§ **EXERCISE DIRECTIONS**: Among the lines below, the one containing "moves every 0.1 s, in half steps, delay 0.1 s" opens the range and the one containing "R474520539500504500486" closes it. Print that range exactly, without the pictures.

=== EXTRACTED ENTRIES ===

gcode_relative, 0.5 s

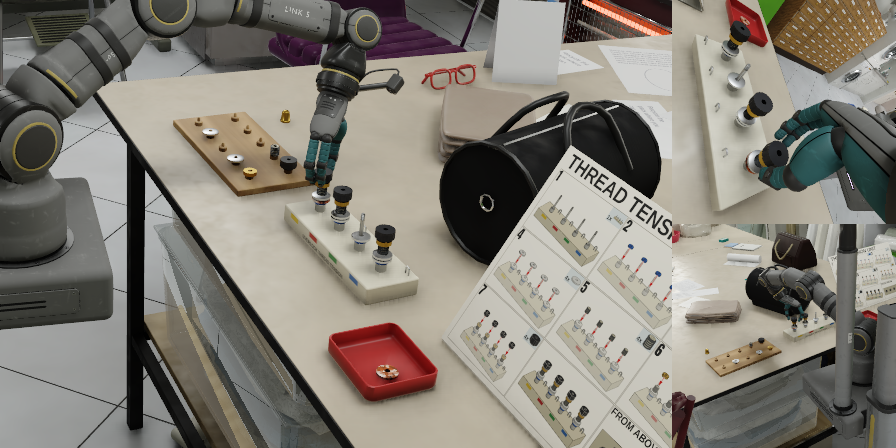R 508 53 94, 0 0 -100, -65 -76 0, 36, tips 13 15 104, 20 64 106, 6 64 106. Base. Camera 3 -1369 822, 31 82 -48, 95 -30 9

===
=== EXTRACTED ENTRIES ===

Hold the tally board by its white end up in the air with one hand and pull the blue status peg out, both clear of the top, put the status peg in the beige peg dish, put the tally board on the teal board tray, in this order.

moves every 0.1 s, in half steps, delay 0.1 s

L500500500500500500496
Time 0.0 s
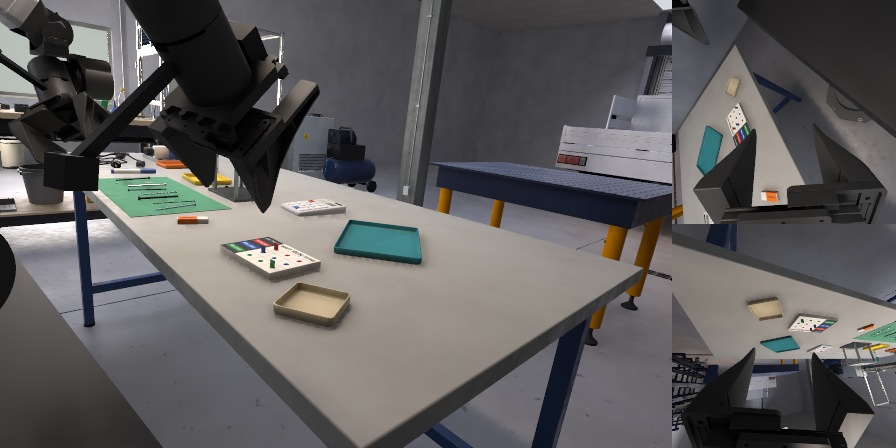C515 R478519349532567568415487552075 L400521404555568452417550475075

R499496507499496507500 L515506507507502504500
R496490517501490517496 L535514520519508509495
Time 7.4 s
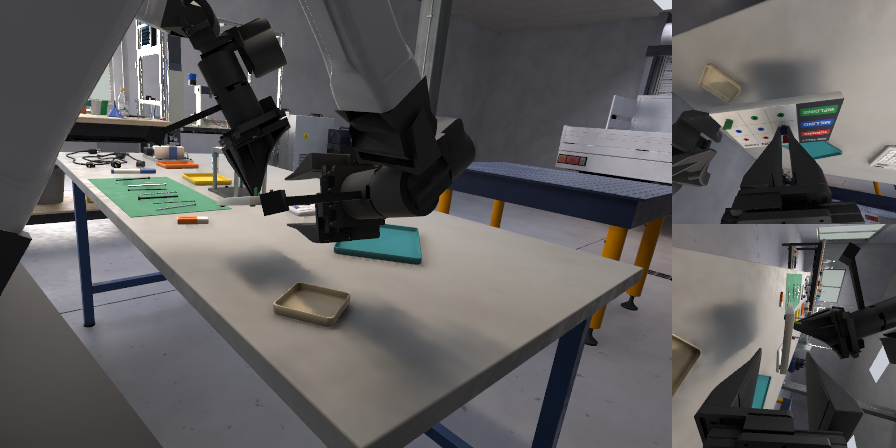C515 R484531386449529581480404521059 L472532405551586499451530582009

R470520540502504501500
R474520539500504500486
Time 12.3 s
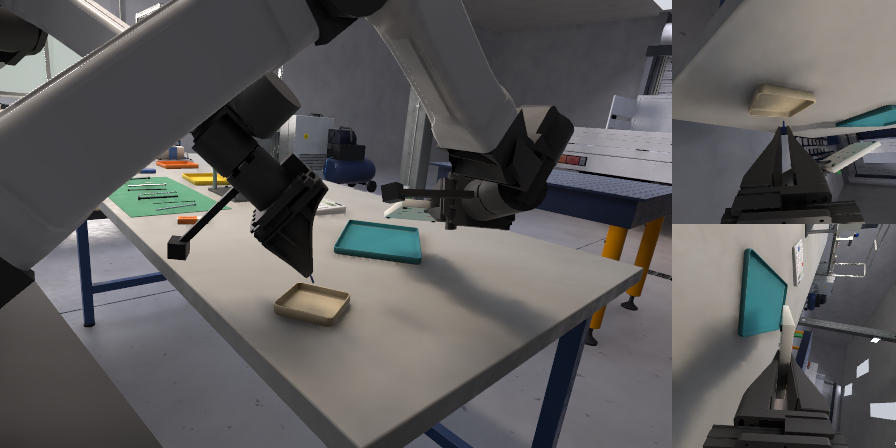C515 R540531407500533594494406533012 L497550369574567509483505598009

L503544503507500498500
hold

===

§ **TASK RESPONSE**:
moves every 0.1 s, in half steps, delay 0.1 s

L500500500500500500496
Time 0.0 s
C515 R478519349532567568415487552075 L400521404555568452417550475075

R499496507499496507500 L515506507507502504500
R496490517501490517496 L535514520519508509495
Time 7.4 s
C515 R484531386449529581480404521059 L472532405551586499451530582009

R470520540502504501500
R474520539500504500486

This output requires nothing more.